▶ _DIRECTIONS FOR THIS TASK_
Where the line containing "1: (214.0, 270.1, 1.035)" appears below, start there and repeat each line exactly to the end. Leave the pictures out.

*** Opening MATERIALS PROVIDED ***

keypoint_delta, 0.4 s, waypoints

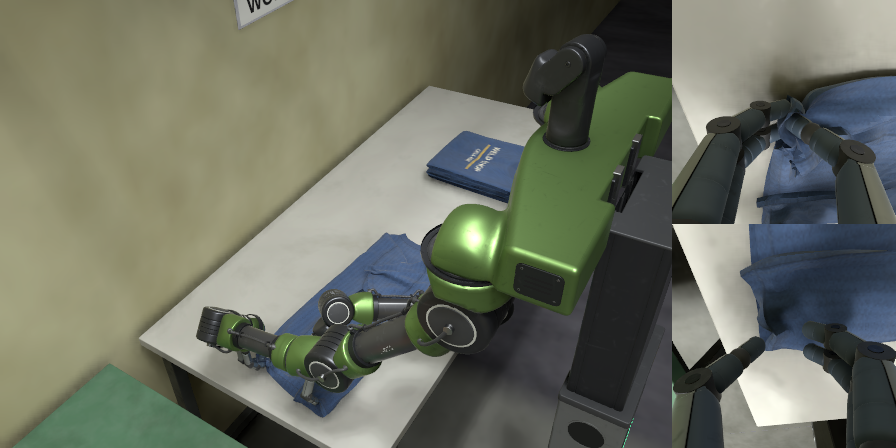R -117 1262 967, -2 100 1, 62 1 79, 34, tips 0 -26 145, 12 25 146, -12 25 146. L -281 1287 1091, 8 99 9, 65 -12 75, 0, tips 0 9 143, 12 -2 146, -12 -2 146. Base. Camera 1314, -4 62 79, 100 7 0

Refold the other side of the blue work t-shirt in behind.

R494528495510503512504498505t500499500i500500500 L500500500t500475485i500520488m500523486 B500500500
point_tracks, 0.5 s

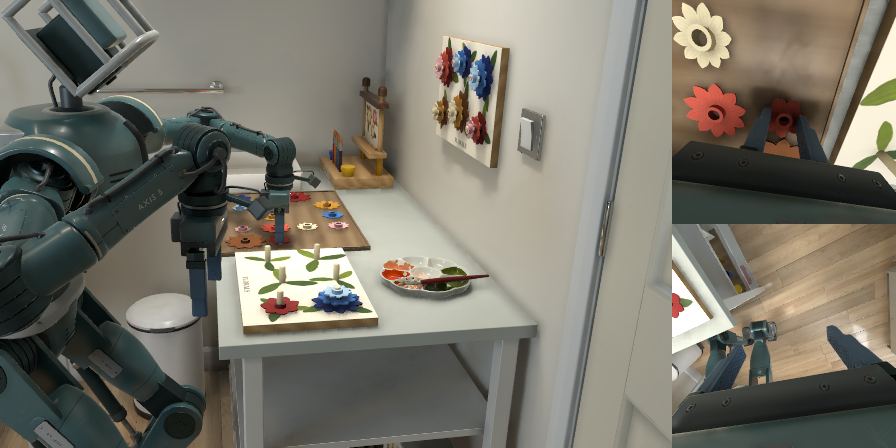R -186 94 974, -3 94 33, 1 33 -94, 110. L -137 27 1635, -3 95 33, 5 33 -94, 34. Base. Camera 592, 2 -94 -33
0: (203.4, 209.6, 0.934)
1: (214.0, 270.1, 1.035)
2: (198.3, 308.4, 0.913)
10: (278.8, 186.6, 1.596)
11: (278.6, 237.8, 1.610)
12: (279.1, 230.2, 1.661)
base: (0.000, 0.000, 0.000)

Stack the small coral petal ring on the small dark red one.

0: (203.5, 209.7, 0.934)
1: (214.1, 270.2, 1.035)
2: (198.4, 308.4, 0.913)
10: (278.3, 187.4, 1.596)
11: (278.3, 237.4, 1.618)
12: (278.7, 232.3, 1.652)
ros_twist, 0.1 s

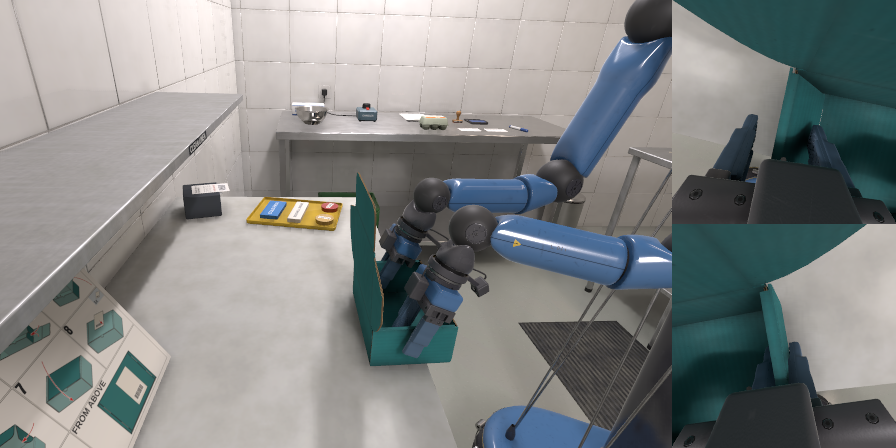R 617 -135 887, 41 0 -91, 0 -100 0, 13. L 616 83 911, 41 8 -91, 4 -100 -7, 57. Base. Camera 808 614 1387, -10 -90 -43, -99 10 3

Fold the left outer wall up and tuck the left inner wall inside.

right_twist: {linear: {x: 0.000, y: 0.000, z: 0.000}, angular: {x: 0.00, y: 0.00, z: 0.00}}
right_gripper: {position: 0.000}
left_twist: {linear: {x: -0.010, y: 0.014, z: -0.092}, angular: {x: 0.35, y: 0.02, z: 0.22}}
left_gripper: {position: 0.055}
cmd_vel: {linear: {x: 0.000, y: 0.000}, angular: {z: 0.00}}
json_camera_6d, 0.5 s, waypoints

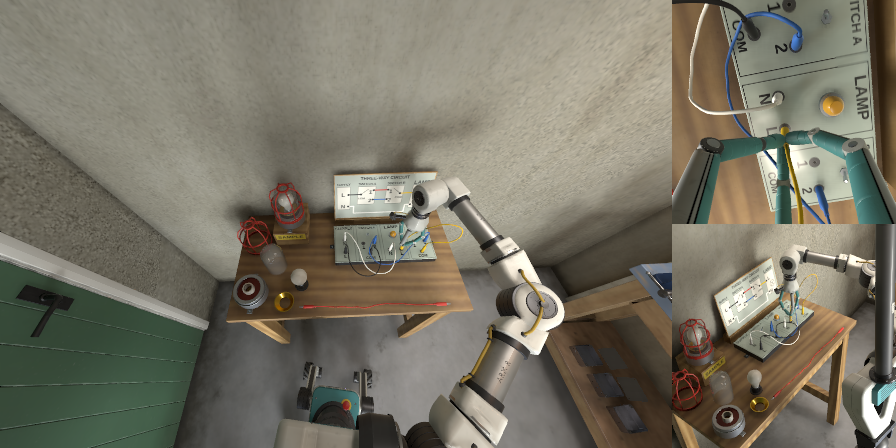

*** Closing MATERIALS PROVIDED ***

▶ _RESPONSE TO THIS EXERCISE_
1: (214.0, 270.1, 1.035)
2: (198.3, 308.4, 0.913)
10: (278.8, 186.6, 1.596)
11: (278.6, 237.8, 1.610)
12: (279.1, 230.2, 1.661)
base: (0.000, 0.000, 0.000)

Stack the small coral petal ring on the small dark red one.

0: (203.5, 209.7, 0.934)
1: (214.1, 270.2, 1.035)
2: (198.4, 308.4, 0.913)
10: (278.3, 187.4, 1.596)
11: (278.3, 237.4, 1.618)
12: (278.7, 232.3, 1.652)
ros_twist, 0.1 s

R 617 -135 887, 41 0 -91, 0 -100 0, 13. L 616 83 911, 41 8 -91, 4 -100 -7, 57. Base. Camera 808 614 1387, -10 -90 -43, -99 10 3

Fold the left outer wall up and tuck the left inner wall inside.

right_twist: {linear: {x: 0.000, y: 0.000, z: 0.000}, angular: {x: 0.00, y: 0.00, z: 0.00}}
right_gripper: {position: 0.000}
left_twist: {linear: {x: -0.010, y: 0.014, z: -0.092}, angular: {x: 0.35, y: 0.02, z: 0.22}}
left_gripper: {position: 0.055}
cmd_vel: {linear: {x: 0.000, y: 0.000}, angular: {z: 0.00}}
json_camera_6d, 0.5 s, waypoints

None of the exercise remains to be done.